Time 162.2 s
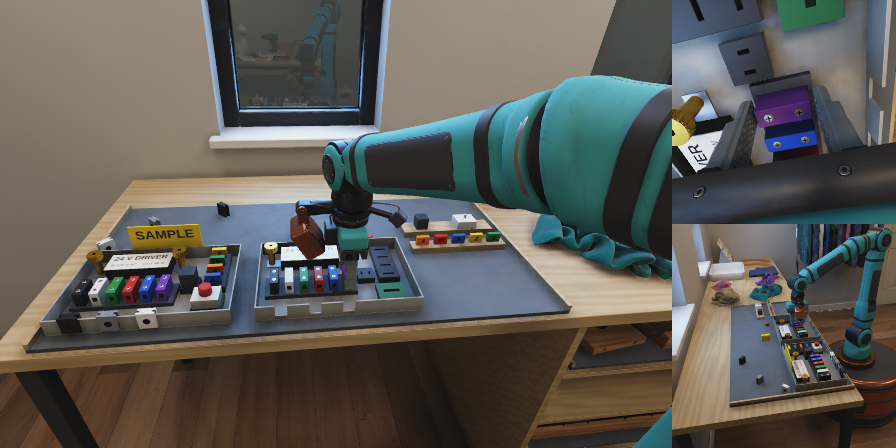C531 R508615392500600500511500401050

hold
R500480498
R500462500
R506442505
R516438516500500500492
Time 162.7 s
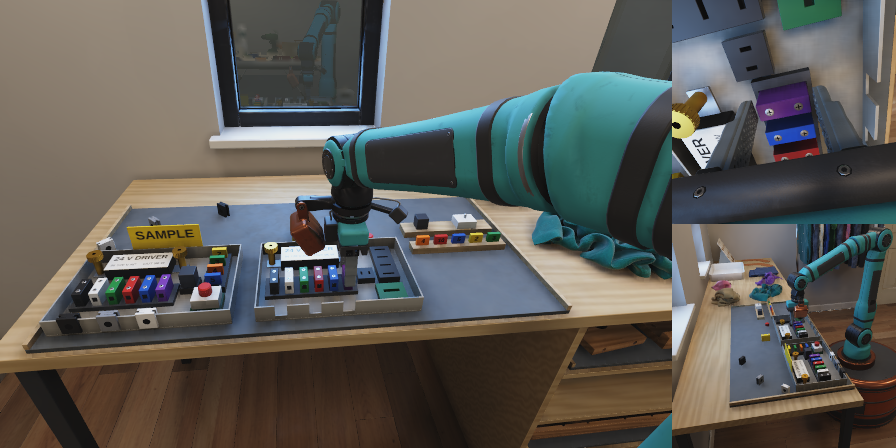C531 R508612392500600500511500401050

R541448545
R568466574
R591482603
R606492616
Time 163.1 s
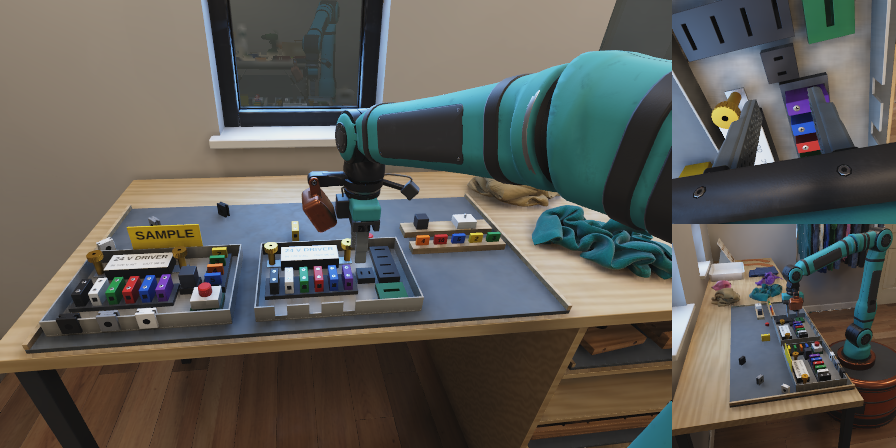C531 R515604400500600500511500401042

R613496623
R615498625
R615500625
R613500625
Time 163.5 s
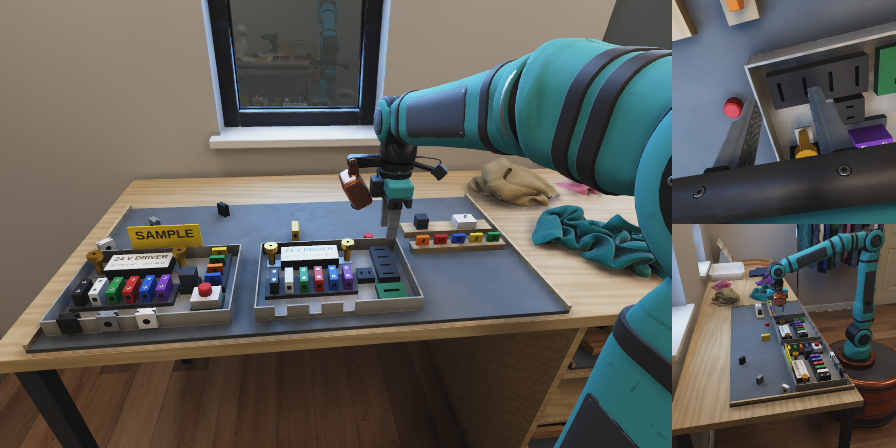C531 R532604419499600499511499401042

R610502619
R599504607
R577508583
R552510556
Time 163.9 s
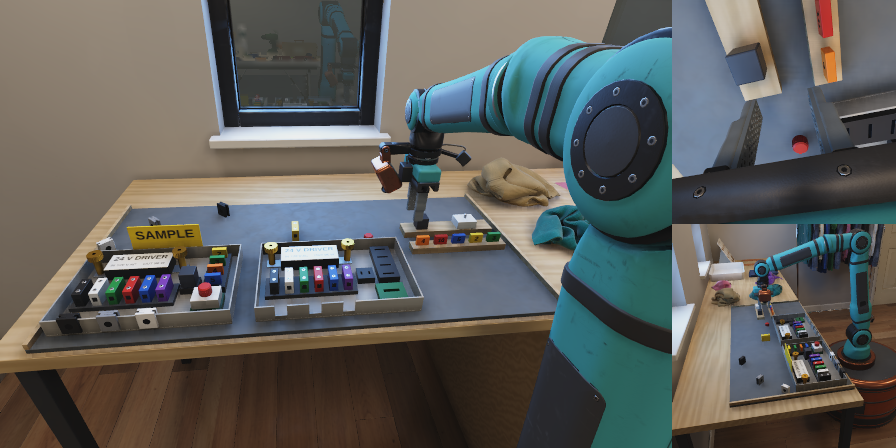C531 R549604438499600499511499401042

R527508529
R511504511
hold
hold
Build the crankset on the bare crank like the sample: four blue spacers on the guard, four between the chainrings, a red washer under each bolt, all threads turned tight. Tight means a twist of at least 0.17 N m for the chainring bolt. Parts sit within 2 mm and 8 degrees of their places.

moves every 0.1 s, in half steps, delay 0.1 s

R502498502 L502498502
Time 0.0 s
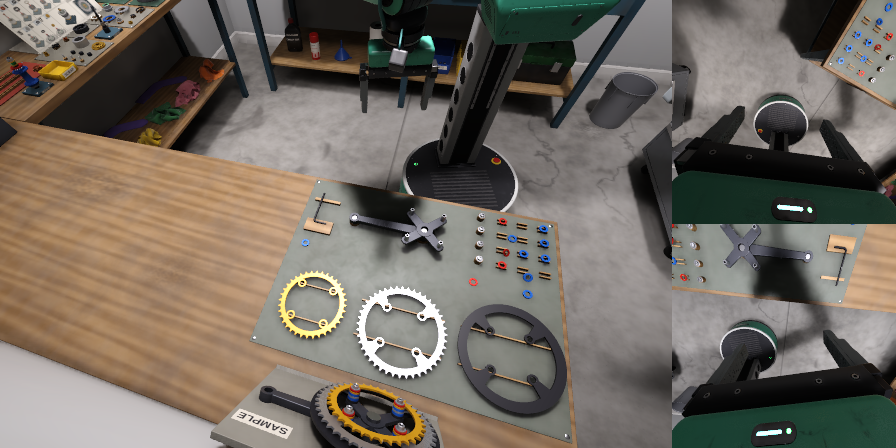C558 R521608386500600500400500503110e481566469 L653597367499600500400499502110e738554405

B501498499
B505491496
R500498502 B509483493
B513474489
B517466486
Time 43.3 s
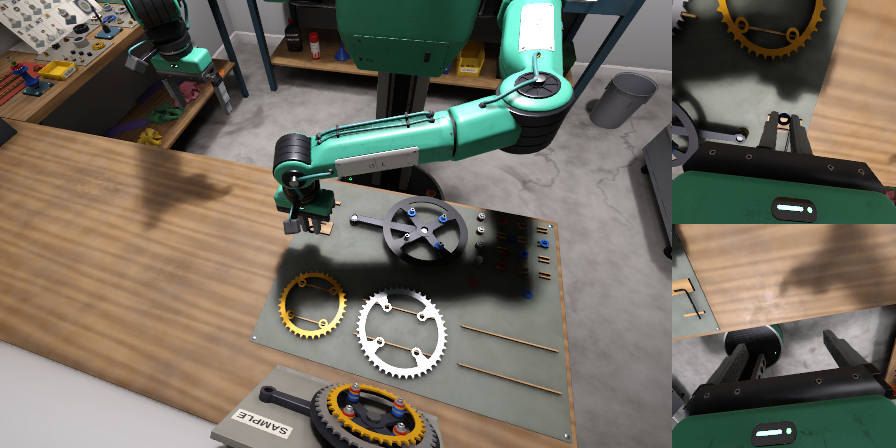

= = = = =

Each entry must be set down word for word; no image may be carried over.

Time 162.2 s
C531 R508615392500600500511500401050

hold
R500480498
R500462500
R506442505
R516438516500500500492
Time 162.7 s
C531 R508612392500600500511500401050

R541448545
R568466574
R591482603
R606492616
Time 163.1 s
C531 R515604400500600500511500401042

R613496623
R615498625
R615500625
R613500625
Time 163.5 s
C531 R532604419499600499511499401042

R610502619
R599504607
R577508583
R552510556
Time 163.9 s
C531 R549604438499600499511499401042

R527508529
R511504511
hold
hold
Build the crankset on the bare crank like the sample: four blue spacers on the guard, four between the chainrings, a red washer under each bolt, all threads turned tight. Tight means a twist of at least 0.17 N m for the chainring bolt. Parts sit within 2 mm and 8 degrees of their places.

moves every 0.1 s, in half steps, delay 0.1 s

R502498502 L502498502
Time 0.0 s
C558 R521608386500600500400500503110e481566469 L653597367499600500400499502110e738554405

B501498499
B505491496
R500498502 B509483493
B513474489
B517466486
Time 43.3 s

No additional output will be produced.